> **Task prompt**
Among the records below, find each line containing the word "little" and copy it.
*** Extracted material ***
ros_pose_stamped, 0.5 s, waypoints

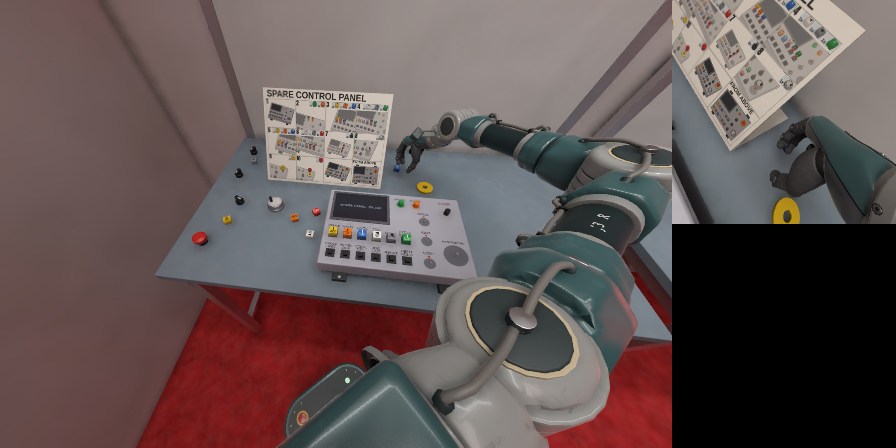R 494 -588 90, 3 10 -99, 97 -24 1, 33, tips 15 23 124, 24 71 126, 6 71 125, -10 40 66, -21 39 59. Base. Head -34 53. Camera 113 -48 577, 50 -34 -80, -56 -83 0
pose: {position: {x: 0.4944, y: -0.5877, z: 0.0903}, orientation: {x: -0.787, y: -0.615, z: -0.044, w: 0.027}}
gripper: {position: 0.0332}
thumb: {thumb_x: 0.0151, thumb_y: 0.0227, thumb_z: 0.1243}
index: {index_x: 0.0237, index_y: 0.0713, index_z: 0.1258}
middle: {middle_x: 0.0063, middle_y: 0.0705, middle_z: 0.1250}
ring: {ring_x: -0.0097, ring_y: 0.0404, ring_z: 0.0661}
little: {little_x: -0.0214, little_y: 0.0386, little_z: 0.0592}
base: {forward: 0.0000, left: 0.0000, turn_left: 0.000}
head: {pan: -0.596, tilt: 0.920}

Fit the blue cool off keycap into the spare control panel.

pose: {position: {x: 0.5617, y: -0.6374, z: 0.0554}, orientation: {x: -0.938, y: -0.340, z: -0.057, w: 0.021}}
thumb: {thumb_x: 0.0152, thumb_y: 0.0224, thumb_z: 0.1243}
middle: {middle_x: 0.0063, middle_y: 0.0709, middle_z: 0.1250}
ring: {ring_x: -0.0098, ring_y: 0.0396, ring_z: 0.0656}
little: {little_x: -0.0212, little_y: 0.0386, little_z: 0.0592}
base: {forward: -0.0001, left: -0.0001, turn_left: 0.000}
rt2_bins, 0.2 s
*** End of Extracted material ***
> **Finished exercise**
little: {little_x: -0.0214, little_y: 0.0386, little_z: 0.0592}
little: {little_x: -0.0212, little_y: 0.0386, little_z: 0.0592}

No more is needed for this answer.